Philippe Maxence
Baden-Powell

Paris – Ed. Perrin – 2016 – 500 p.

L’essor rapidement mondial du scoutisme, sa compatibilité avec les contextes socioculturels et socio-éducatifs les plus variés et sa vitalité qui demeure depuis plus d’un siècle justifient de se demander à quoi cela est dû. C’est la question que l’on se pose à nouveau à l’occasion de la parution de ce volumineux ouvrage. Comment expliquer le paradoxe d’un mouvement de jeunesse qui résiste au bouleversement de nos sociétés ?

Si ce n’est pas explicitement à cette question qu’il répond, du moins M. Maxence ne manque-t-il pas de l’éclairer par cette approche biographique très informée, approfondie et minutieuse, qui reconstitue dans le détail la vie de Baden-Powell, tout en signalant au fil des pages les traits et les valeurs qui préfigurent ceux que devait bientôt promouvoir le scoutisme. « Sa scolarité est médiocre » (p.581),et déjà émergeait un certain anti-intellectualisme, que la suite confirmera. A défaut, « il progresse au football » (p.57)… et se découvre de plus en plus homme d’action, voire hyperactif. Cela autorise à dire que, « avant d’être une pédagogie écrite et formalisée, le scoutisme a été vécu par son fondateur » (p. 64). Adulte, il entre dans l’armée et devient officier, ce qui l’amène à de nombreux séjours outre-mer, spécialement, en Inde et en Afrique du Sud, et à alterner les périodes monotones de la vie de garnison -dont il se distrait par la chasse au sanglier- et les épisodes de combat, vu les guerres coloniales que menait alors la Grande-Bretagne. Du moins critique-t-il la discipline imposée et « l’encadrement militaire » (p.122) ;Mais, fort de batailles qui lui assurent du prestige ; Il est promu général à 43 ans et, en 1903, est nommé Inspecteur Général de la Cavalerie.

A la page 289 de l’ouvrage, on arrive à la seconde  période de sa vie , celle qui est marquée par la fondation et le développement du scoutisme ; en 1906, il entreprend la rédaction d’un ouvrage, vite devenu célèbre, sur l’éducation des garçons par le scoutisme, et, en mai 1907, il se risque à abandonner ses fonctions dans l’armée pour se consacrer exclusivement à la direction et à l’animation du mouvement, dont le fameux camp inaugural allant vérifier et valider la formule.
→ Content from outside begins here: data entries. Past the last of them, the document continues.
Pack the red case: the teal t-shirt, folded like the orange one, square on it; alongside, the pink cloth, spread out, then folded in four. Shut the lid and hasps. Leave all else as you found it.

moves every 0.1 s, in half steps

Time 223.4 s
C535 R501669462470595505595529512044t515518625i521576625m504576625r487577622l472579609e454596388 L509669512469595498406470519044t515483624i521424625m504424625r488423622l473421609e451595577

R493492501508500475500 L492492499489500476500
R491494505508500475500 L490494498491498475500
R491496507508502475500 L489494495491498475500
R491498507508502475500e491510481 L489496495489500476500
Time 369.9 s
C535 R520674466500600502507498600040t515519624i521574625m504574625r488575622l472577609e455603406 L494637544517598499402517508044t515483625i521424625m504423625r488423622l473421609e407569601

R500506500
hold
Il s’agit alors désormais, pour lui, de veiller à une unité d’inspiration et de pensée que pouvaient néanmoins compromettre dissidences, jalousies, rivalités et contre-sens. Il s’agit notamment de réagir aux tentations -ou aux accusations- de militarisme et aux « exercices abêtissants »(p. 320)que préconisent, notamment, les régimes totalitaires. Ce sont sa résolution, sa fermeté, son autorité propre qui permettent de sauver l’idéal d’une « virilité chrétienne » (p.284)vécue au quotidien, et pas seulement « professée le dimanche » (p.360).

Au terme de la lecture, on ne peut qu’admirer l’érudition de M. Maxence et sa méticuleuse restitution d’une histoire dense et complexe. Les annexes, le glossaire et la bibliographique de et sur Baden-Powell seront aussi justement appréciés : l’information ainsi réunie favorisera la compréhension de ce phénomène social que constitue le scoutisme. Force est cependant de regretter  l’absence d’une reconstitution de sa pédagogie. Si ses traits majeurs ont été identifiés et signalés, aucune synthèse n’en est esquissée. Et pourtant, toutes les données requises sont présentes : ce mouvement procède d’une axiologie originale, d’une anthropologie qui ne l’est pas moins et d’une inventivité spectaculaire. On aimerait aussi voir étudier ses liens avec les théoriciens de l’Education Nouvelle, comme avec les Eglises. Et il serait souhaitable de préciser également dans quelle mesure et en quel sens il s’agit d’une pédagogie chrétienne.